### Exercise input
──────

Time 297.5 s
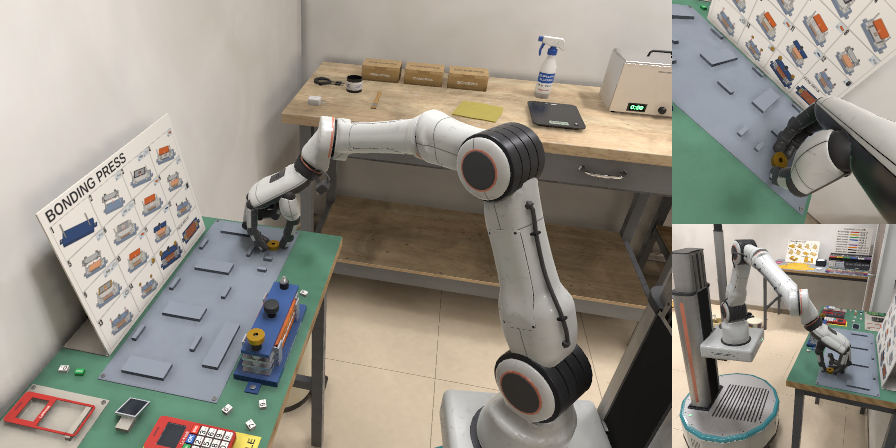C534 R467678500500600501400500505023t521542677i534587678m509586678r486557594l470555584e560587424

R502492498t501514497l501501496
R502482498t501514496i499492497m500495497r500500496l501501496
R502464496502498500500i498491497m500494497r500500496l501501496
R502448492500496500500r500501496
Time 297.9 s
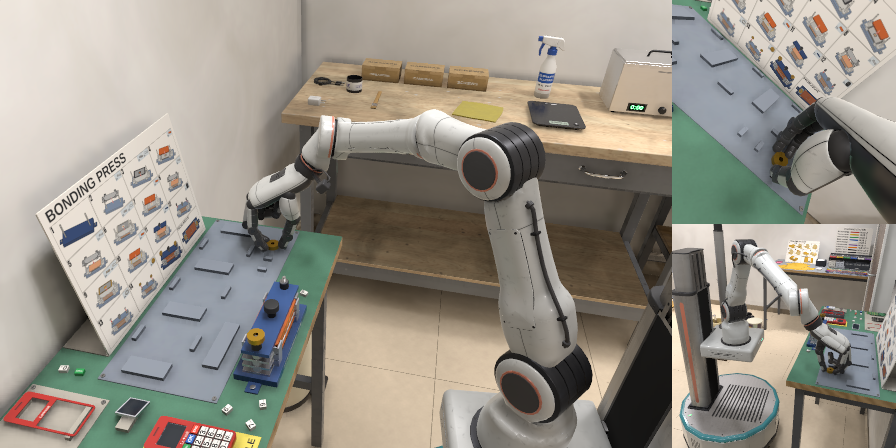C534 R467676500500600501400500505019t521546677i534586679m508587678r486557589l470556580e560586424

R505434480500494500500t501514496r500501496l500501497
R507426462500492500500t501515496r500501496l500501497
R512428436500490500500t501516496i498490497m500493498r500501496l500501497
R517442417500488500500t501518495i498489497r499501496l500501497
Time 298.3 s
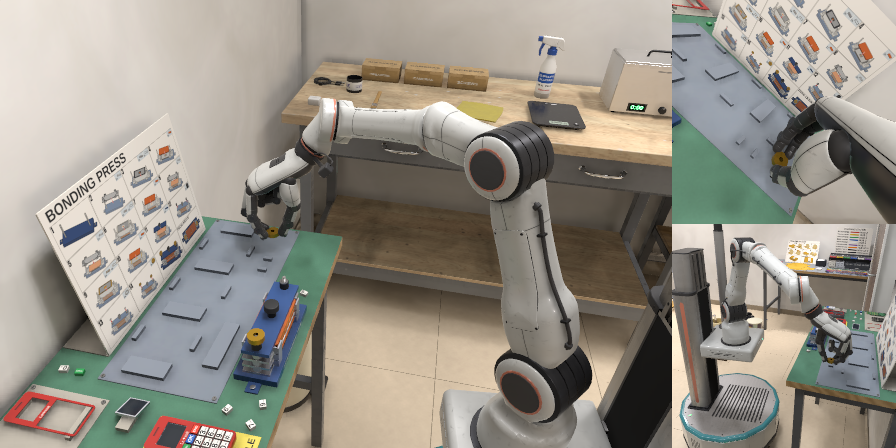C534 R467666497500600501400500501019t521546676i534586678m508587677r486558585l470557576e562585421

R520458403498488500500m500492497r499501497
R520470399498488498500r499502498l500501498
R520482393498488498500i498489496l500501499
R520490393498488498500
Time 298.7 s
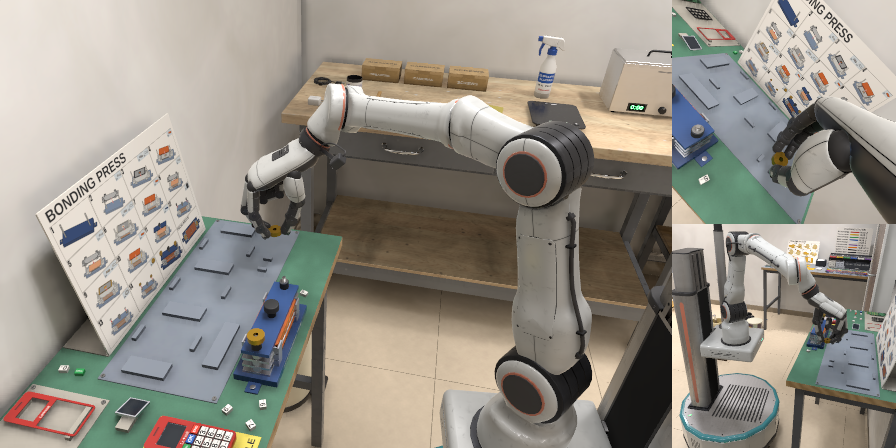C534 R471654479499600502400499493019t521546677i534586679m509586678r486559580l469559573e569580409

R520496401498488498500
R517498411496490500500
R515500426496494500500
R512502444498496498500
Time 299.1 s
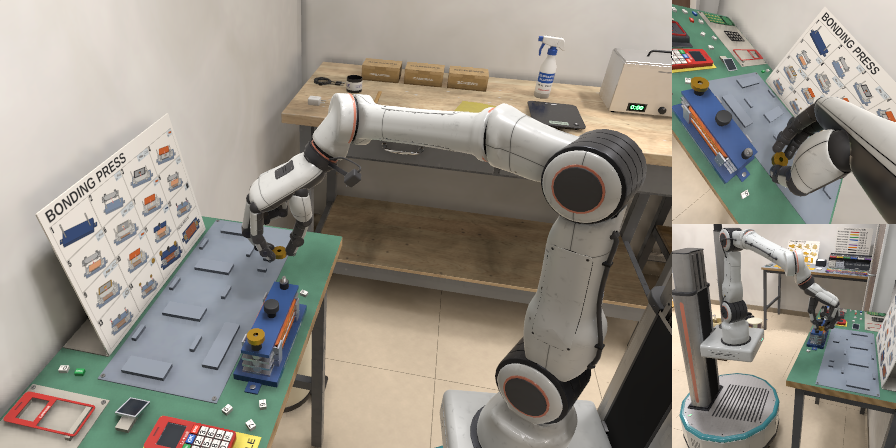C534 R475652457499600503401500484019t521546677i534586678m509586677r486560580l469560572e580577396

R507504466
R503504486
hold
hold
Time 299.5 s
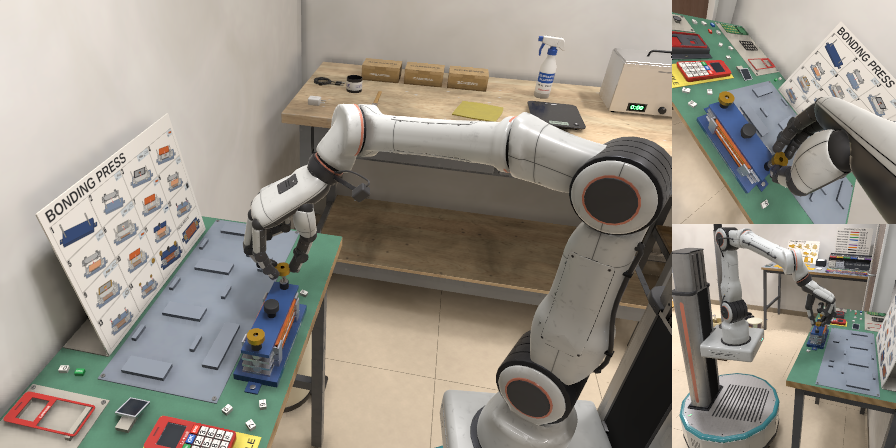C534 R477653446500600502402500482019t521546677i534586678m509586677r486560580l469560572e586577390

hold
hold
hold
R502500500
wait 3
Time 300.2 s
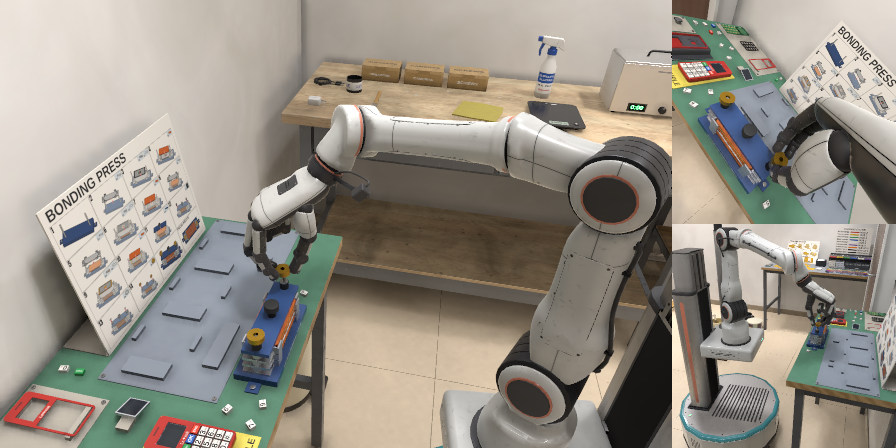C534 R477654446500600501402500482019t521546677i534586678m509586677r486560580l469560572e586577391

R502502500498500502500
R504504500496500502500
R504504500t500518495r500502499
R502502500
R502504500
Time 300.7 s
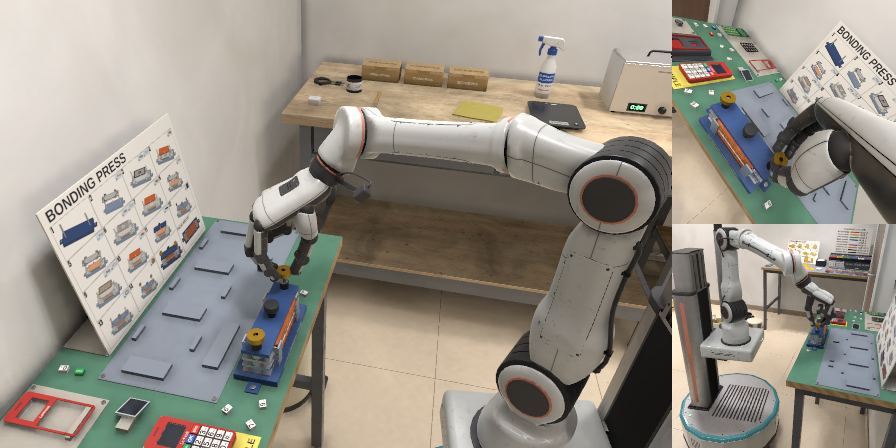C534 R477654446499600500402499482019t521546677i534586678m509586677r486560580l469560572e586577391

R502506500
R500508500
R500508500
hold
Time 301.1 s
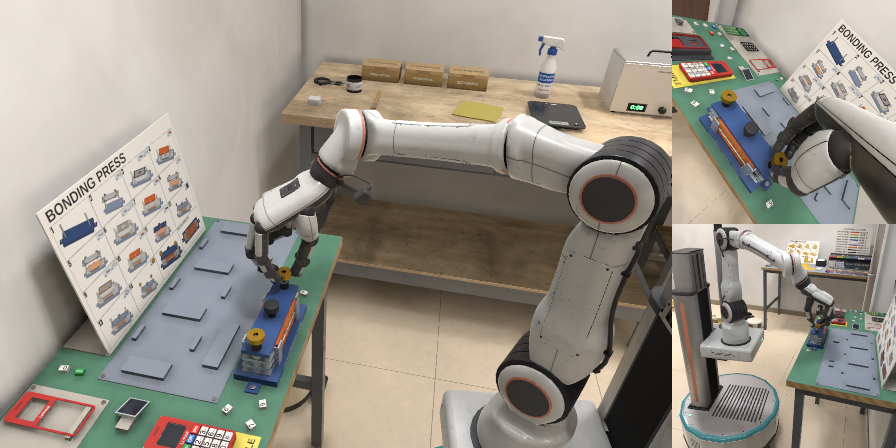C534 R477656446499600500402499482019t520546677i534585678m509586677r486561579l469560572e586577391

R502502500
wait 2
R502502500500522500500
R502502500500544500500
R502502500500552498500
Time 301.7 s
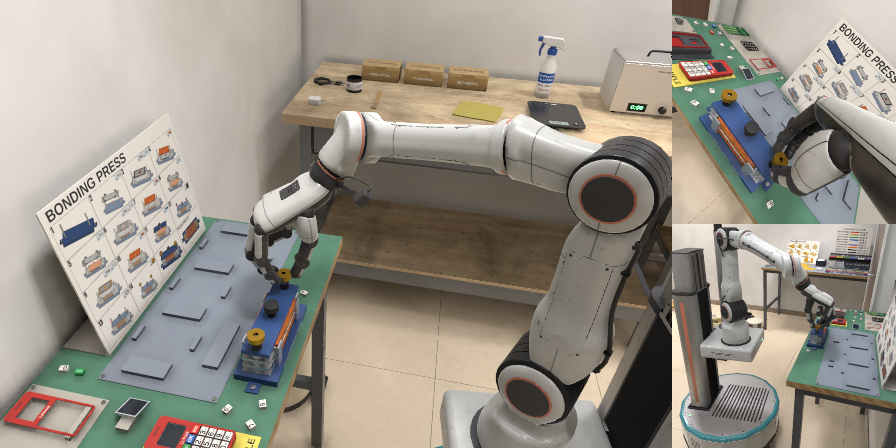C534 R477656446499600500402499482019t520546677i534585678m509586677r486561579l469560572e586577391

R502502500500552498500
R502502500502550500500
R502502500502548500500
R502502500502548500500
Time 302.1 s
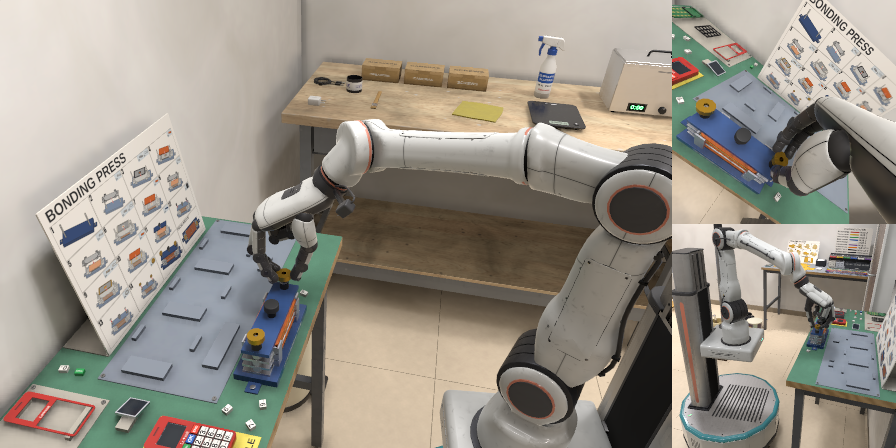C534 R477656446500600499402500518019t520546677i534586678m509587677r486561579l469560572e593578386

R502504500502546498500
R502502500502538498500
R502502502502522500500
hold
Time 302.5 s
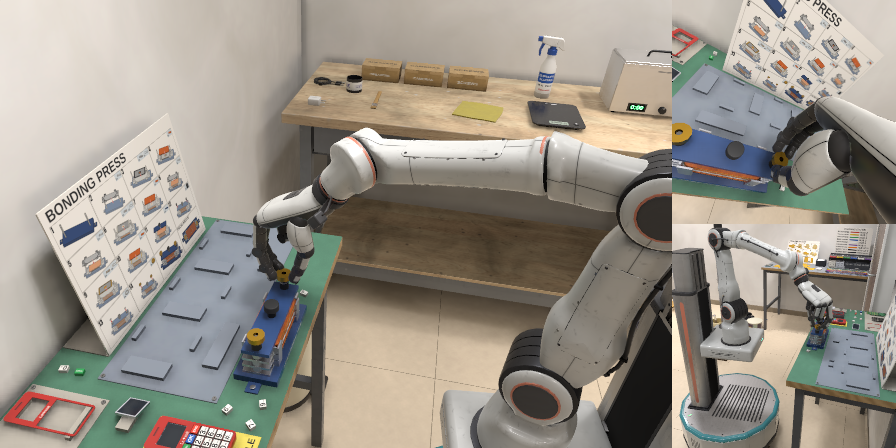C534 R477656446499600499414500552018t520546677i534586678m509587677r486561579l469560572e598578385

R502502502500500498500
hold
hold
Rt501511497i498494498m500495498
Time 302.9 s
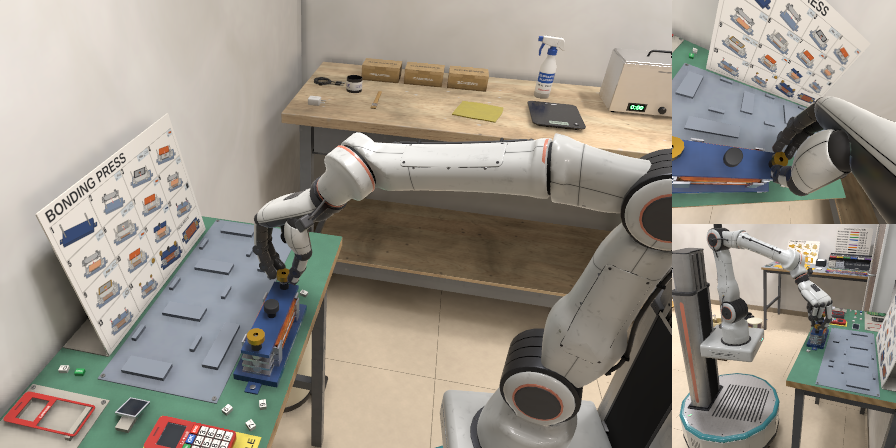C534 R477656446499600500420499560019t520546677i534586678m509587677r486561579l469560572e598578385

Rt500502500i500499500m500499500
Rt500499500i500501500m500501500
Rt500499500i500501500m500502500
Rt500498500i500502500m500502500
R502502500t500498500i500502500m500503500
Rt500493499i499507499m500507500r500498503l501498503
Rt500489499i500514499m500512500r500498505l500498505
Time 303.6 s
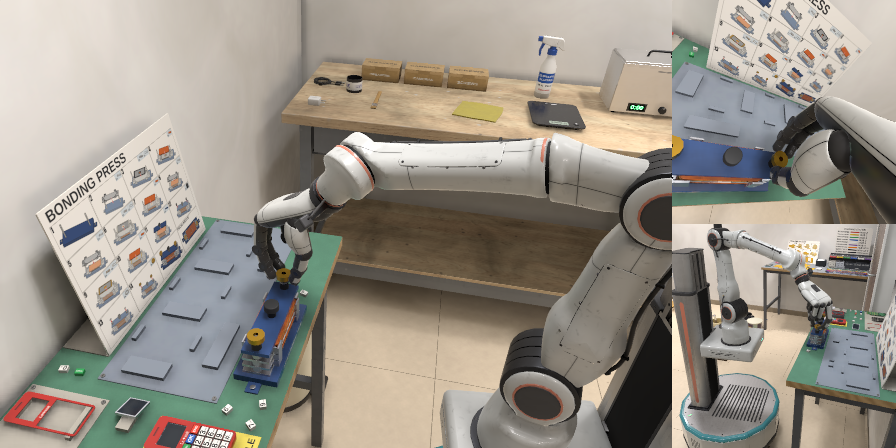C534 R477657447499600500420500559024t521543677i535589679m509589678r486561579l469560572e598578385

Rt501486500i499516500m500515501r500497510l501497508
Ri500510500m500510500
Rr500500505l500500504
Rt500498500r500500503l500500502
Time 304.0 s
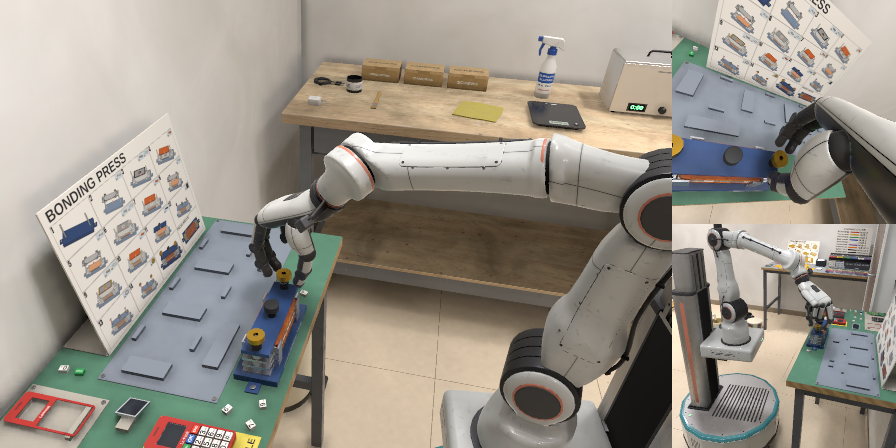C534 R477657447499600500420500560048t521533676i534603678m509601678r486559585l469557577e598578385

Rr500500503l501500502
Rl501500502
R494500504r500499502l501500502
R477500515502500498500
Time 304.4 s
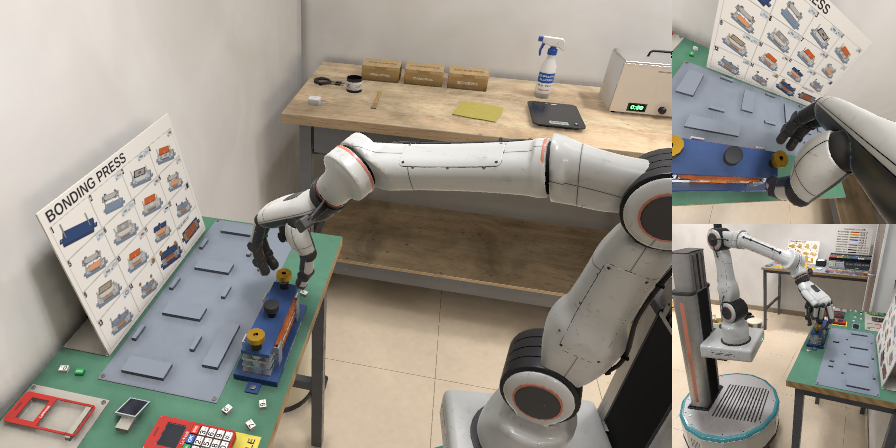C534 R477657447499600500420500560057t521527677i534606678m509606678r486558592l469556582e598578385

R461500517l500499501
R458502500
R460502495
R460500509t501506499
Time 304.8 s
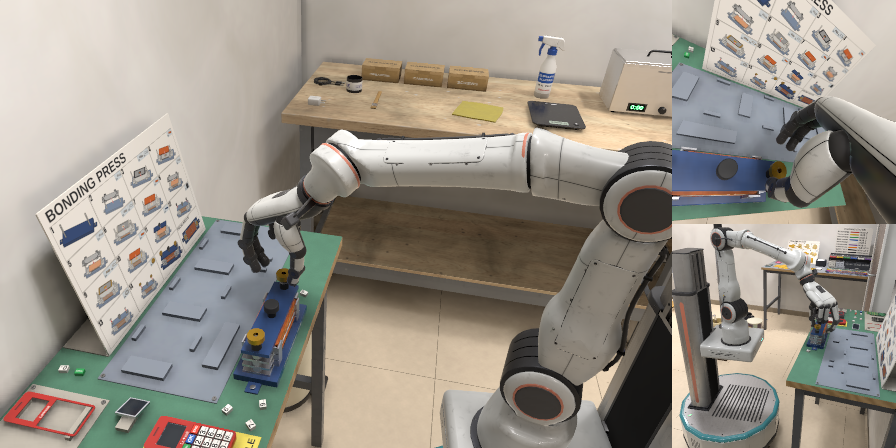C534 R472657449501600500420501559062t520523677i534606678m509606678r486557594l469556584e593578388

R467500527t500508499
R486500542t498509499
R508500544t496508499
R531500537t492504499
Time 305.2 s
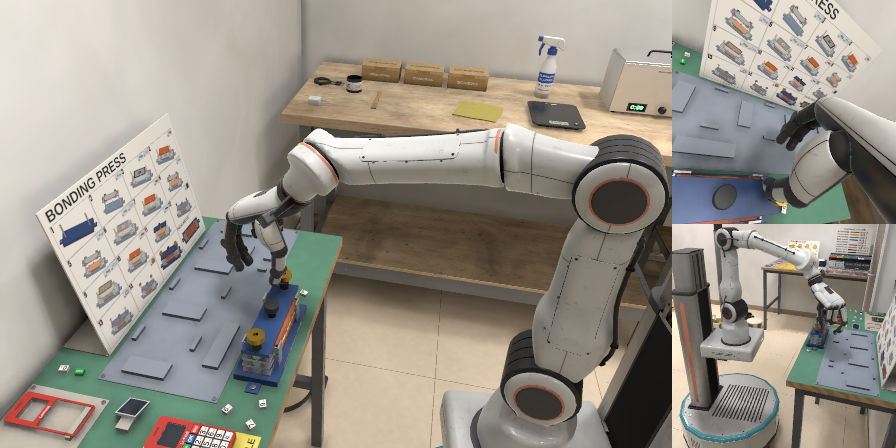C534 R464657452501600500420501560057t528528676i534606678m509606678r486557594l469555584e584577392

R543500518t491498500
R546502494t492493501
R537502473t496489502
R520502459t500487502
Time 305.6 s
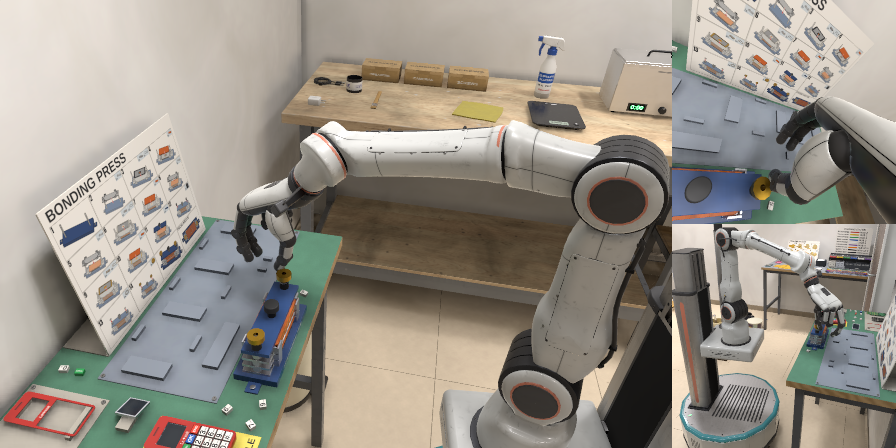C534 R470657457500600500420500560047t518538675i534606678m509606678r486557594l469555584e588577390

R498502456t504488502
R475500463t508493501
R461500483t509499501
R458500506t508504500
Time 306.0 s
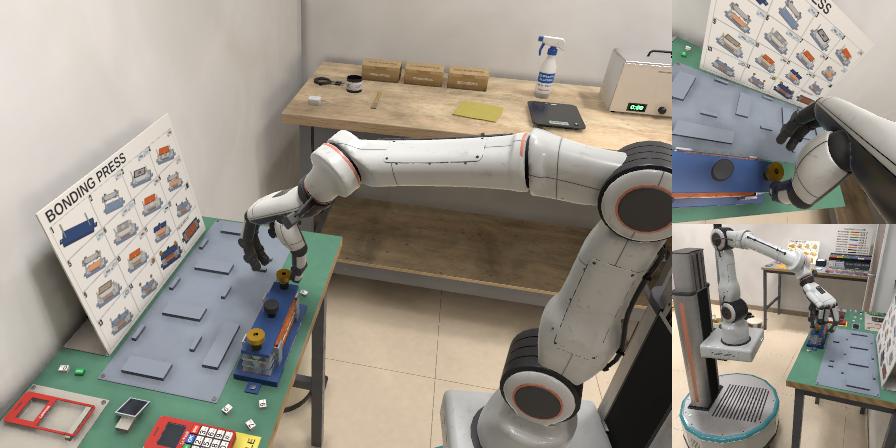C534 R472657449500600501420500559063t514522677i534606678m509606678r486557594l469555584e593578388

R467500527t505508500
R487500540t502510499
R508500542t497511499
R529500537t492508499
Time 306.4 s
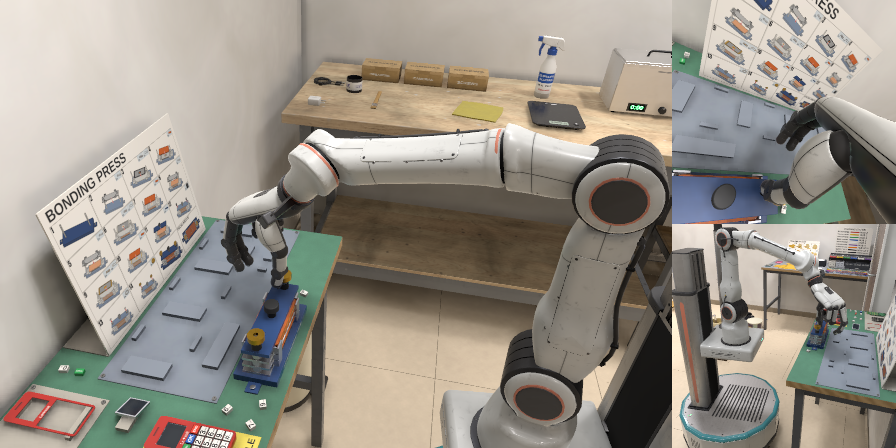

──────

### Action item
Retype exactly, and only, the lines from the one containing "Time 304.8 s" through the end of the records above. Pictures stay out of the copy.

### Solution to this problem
Time 304.8 s
C534 R472657449501600500420501559062t520523677i534606678m509606678r486557594l469556584e593578388

R467500527t500508499
R486500542t498509499
R508500544t496508499
R531500537t492504499
Time 305.2 s
C534 R464657452501600500420501560057t528528676i534606678m509606678r486557594l469555584e584577392

R543500518t491498500
R546502494t492493501
R537502473t496489502
R520502459t500487502
Time 305.6 s
C534 R470657457500600500420500560047t518538675i534606678m509606678r486557594l469555584e588577390

R498502456t504488502
R475500463t508493501
R461500483t509499501
R458500506t508504500
Time 306.0 s
C534 R472657449500600501420500559063t514522677i534606678m509606678r486557594l469555584e593578388

R467500527t505508500
R487500540t502510499
R508500542t497511499
R529500537t492508499
Time 306.4 s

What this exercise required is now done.